• Leslie Crews

Where did Community go?

I live in a neighborhood where everyone looks friendly, but no one actually talks to anyone. My neighbors on one side are ministers, but that's the extent of what I know about them. I can tell you that they just cut down a tree, and they have a new fire pit. Now that all evidence of a tree is gone, my memory of the tree is also fading. And I only know about their new fire pit because the glow outside my window initially scared me into thinking I needed to call for emergency help. But I was happy to see my neighbors safely seated around the fire pit, because I typically only see them when it snows.


The neighbors to the other side of the yard are quite the opposite. There's always a faint smell of burned tobacco accompanied by unintelligible yelling, and medium-sized dogs barking. But I've not once seen the dogs. I can tell you that his long time companion Judy passed away about a year ago. I know this because my husband occasionally speaks to him through the fence, but never face to face. This neighborhood of people who keep to themselves is the reason that I have not seen some of my neighbors since I moved in. I know they're alive and I presume well because I often hear them shuffling outside, the cars move, and the trash and recycling bins are placed on the curb. But that's the extent of it. Now that election season has arrived, I can gain a tad bit more of insight into whom the neighbors are based on the political yard signs. Unlike the neighborhood I grew up in, people keep to themselves. Besides exchanging morning pleasantries with my neighbors waiting at the bus stop, no one speaks and it's odd. Are people forgetting how to live as a community?

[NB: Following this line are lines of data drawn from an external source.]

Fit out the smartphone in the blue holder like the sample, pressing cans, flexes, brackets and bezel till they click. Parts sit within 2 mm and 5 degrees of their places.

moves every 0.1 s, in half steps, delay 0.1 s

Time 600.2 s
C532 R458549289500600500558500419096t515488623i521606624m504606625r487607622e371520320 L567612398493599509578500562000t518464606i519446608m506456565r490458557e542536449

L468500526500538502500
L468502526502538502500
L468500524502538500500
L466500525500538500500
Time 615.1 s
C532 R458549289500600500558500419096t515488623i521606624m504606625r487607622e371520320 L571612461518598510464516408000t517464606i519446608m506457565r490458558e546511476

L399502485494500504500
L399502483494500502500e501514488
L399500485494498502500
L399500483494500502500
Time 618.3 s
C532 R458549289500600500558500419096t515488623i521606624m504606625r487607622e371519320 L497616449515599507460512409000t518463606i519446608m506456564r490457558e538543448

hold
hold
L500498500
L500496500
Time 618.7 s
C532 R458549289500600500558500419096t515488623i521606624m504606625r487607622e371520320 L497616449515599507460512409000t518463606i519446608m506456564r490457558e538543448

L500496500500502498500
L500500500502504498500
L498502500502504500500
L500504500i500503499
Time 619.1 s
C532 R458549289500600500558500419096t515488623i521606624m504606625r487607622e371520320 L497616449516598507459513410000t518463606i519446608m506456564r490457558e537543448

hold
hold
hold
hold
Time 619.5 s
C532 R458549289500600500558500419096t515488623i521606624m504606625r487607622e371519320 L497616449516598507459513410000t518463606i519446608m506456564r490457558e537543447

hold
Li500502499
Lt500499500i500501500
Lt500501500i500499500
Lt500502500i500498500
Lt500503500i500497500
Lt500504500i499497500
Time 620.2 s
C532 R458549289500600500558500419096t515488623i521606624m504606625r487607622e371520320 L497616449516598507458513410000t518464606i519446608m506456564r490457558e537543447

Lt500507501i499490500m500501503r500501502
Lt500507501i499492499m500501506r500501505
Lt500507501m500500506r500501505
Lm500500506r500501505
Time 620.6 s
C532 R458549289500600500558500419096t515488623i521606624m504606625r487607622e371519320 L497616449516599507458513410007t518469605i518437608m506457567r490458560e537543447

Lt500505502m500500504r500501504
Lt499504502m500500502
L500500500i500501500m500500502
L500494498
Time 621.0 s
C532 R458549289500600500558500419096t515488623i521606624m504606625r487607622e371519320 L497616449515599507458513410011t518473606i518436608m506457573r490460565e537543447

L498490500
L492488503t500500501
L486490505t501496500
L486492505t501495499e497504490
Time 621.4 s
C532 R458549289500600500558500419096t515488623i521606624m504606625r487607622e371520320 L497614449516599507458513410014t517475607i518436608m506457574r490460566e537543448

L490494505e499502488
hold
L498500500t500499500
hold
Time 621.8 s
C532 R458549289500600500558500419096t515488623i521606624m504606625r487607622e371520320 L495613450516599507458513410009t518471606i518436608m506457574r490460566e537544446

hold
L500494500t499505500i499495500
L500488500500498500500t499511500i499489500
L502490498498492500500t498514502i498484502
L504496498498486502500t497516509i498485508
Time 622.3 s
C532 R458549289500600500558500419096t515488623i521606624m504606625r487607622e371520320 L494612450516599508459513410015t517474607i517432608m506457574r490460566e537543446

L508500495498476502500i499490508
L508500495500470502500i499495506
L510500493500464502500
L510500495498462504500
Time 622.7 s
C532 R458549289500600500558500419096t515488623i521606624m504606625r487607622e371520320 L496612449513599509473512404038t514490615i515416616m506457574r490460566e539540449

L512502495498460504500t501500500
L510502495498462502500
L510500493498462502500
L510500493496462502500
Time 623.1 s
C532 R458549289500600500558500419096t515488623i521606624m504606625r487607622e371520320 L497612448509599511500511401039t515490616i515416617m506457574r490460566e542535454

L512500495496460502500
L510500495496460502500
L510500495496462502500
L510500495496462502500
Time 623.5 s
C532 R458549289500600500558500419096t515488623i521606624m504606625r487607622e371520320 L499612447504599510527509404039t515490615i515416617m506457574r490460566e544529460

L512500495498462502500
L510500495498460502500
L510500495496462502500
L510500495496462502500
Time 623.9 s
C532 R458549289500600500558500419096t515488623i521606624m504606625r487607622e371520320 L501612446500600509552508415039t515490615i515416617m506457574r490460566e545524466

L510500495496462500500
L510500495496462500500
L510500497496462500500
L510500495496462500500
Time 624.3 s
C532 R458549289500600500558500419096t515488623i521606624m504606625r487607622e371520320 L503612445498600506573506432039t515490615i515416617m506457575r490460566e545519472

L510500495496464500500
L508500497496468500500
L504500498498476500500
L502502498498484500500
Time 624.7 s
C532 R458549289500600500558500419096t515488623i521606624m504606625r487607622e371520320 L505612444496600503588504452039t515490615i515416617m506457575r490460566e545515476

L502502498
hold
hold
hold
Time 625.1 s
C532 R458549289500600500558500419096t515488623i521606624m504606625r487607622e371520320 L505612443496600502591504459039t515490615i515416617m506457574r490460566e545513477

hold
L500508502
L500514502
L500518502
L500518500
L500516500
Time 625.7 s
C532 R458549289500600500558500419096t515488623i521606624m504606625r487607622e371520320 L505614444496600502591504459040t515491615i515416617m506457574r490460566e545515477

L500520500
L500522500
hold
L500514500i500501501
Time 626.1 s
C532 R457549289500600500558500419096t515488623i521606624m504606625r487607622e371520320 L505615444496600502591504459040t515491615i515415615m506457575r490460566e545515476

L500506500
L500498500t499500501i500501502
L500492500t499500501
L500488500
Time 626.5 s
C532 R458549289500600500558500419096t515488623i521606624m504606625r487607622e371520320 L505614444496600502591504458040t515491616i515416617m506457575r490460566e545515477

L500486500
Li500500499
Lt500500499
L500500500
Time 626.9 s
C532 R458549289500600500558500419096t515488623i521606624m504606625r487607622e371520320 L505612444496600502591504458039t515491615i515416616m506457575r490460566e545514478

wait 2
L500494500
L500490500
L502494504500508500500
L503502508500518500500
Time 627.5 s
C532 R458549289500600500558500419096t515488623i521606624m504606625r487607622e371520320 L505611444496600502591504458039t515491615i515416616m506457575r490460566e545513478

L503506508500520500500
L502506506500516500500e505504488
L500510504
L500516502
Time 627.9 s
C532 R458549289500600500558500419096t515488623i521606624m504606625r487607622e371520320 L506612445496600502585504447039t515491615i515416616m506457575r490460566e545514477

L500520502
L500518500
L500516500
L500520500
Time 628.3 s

Over the years I've watched the hanging and dismantling of 'For Sale' signs. The cars in the neighboring driveways have changed, but rarely have I seen the people who live inside. The neighborhood kids are only seen at the bus stop before school, which is mind-blowing as a kid who lived by the code of the streetlight. If the streetlights came on, and your foot was not securely on your guardians doorstep, you were guaranteed to play indoors for the rest of the week. Now, to see children on bikes and playing in the yard, it's refreshing and surprising. It shouldn't be this way.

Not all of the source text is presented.